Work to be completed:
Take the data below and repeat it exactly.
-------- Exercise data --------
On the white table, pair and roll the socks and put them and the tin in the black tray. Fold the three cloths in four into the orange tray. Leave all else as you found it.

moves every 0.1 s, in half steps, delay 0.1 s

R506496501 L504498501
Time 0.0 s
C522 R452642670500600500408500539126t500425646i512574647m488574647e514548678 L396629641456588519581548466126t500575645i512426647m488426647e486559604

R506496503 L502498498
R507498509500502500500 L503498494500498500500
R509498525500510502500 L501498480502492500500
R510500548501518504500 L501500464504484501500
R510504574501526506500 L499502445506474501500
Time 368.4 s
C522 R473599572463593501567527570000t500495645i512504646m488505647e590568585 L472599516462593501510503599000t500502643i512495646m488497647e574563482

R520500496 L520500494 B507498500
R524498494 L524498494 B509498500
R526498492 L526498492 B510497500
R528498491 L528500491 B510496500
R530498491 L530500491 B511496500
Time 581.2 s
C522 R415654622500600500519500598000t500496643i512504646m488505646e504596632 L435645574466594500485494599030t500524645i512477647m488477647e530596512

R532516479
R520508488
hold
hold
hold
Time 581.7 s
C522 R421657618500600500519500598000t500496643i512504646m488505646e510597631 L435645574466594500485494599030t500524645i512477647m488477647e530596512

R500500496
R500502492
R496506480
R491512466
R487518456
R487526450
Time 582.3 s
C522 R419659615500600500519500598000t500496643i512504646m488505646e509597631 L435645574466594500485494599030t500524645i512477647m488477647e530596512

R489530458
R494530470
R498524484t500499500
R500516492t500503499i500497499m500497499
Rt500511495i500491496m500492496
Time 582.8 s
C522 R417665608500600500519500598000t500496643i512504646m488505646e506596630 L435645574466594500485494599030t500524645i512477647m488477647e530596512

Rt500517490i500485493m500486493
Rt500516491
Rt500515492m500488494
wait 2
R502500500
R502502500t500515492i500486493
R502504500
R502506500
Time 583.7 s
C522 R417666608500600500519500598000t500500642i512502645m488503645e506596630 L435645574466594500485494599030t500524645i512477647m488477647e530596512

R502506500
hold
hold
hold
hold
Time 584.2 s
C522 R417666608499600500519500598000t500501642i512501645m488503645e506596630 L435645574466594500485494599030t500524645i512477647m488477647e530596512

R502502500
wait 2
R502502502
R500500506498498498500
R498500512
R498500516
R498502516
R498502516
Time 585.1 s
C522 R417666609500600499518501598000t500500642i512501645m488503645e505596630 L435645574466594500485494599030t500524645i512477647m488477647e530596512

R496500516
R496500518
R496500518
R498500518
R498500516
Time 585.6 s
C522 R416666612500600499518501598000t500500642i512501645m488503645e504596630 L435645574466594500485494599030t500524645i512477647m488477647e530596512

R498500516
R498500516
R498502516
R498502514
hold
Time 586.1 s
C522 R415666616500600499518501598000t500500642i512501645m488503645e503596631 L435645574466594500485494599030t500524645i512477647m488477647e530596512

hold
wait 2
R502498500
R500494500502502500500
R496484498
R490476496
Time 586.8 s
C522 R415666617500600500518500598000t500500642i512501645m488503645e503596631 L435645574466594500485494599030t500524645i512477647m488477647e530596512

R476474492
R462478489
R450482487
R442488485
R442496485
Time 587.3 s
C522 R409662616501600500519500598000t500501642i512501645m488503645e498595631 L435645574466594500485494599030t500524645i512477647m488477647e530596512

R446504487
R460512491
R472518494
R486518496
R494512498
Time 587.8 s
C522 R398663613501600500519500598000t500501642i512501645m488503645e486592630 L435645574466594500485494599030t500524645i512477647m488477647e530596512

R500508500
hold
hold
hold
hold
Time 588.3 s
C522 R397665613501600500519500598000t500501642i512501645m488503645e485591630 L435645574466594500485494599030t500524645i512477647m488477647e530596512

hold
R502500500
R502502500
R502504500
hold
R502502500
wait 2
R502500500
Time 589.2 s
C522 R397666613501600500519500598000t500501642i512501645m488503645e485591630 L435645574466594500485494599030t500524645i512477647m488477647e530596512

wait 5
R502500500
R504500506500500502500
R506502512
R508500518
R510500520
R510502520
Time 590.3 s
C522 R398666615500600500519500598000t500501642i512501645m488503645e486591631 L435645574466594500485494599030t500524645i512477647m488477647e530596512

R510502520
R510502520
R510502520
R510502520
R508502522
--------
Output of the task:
On the white table, pair and roll the socks and put them and the tin in the black tray. Fold the three cloths in four into the orange tray. Leave all else as you found it.

moves every 0.1 s, in half steps, delay 0.1 s

R506496501 L504498501
Time 0.0 s
C522 R452642670500600500408500539126t500425646i512574647m488574647e514548678 L396629641456588519581548466126t500575645i512426647m488426647e486559604

R506496503 L502498498
R507498509500502500500 L503498494500498500500
R509498525500510502500 L501498480502492500500
R510500548501518504500 L501500464504484501500
R510504574501526506500 L499502445506474501500
Time 368.4 s
C522 R473599572463593501567527570000t500495645i512504646m488505647e590568585 L472599516462593501510503599000t500502643i512495646m488497647e574563482

R520500496 L520500494 B507498500
R524498494 L524498494 B509498500
R526498492 L526498492 B510497500
R528498491 L528500491 B510496500
R530498491 L530500491 B511496500
Time 581.2 s
C522 R415654622500600500519500598000t500496643i512504646m488505646e504596632 L435645574466594500485494599030t500524645i512477647m488477647e530596512

R532516479
R520508488
hold
hold
hold
Time 581.7 s
C522 R421657618500600500519500598000t500496643i512504646m488505646e510597631 L435645574466594500485494599030t500524645i512477647m488477647e530596512

R500500496
R500502492
R496506480
R491512466
R487518456
R487526450
Time 582.3 s
C522 R419659615500600500519500598000t500496643i512504646m488505646e509597631 L435645574466594500485494599030t500524645i512477647m488477647e530596512

R489530458
R494530470
R498524484t500499500
R500516492t500503499i500497499m500497499
Rt500511495i500491496m500492496
Time 582.8 s
C522 R417665608500600500519500598000t500496643i512504646m488505646e506596630 L435645574466594500485494599030t500524645i512477647m488477647e530596512

Rt500517490i500485493m500486493
Rt500516491
Rt500515492m500488494
wait 2
R502500500
R502502500t500515492i500486493
R502504500
R502506500
Time 583.7 s
C522 R417666608500600500519500598000t500500642i512502645m488503645e506596630 L435645574466594500485494599030t500524645i512477647m488477647e530596512

R502506500
hold
hold
hold
hold
Time 584.2 s
C522 R417666608499600500519500598000t500501642i512501645m488503645e506596630 L435645574466594500485494599030t500524645i512477647m488477647e530596512

R502502500
wait 2
R502502502
R500500506498498498500
R498500512
R498500516
R498502516
R498502516
Time 585.1 s
C522 R417666609500600499518501598000t500500642i512501645m488503645e505596630 L435645574466594500485494599030t500524645i512477647m488477647e530596512

R496500516
R496500518
R496500518
R498500518
R498500516
Time 585.6 s
C522 R416666612500600499518501598000t500500642i512501645m488503645e504596630 L435645574466594500485494599030t500524645i512477647m488477647e530596512

R498500516
R498500516
R498502516
R498502514
hold
Time 586.1 s
C522 R415666616500600499518501598000t500500642i512501645m488503645e503596631 L435645574466594500485494599030t500524645i512477647m488477647e530596512

hold
wait 2
R502498500
R500494500502502500500
R496484498
R490476496
Time 586.8 s
C522 R415666617500600500518500598000t500500642i512501645m488503645e503596631 L435645574466594500485494599030t500524645i512477647m488477647e530596512

R476474492
R462478489
R450482487
R442488485
R442496485
Time 587.3 s
C522 R409662616501600500519500598000t500501642i512501645m488503645e498595631 L435645574466594500485494599030t500524645i512477647m488477647e530596512

R446504487
R460512491
R472518494
R486518496
R494512498
Time 587.8 s
C522 R398663613501600500519500598000t500501642i512501645m488503645e486592630 L435645574466594500485494599030t500524645i512477647m488477647e530596512

R500508500
hold
hold
hold
hold
Time 588.3 s
C522 R397665613501600500519500598000t500501642i512501645m488503645e485591630 L435645574466594500485494599030t500524645i512477647m488477647e530596512

hold
R502500500
R502502500
R502504500
hold
R502502500
wait 2
R502500500
Time 589.2 s
C522 R397666613501600500519500598000t500501642i512501645m488503645e485591630 L435645574466594500485494599030t500524645i512477647m488477647e530596512

wait 5
R502500500
R504500506500500502500
R506502512
R508500518
R510500520
R510502520
Time 590.3 s
C522 R398666615500600500519500598000t500501642i512501645m488503645e486591631 L435645574466594500485494599030t500524645i512477647m488477647e530596512

R510502520
R510502520
R510502520
R510502520
R508502522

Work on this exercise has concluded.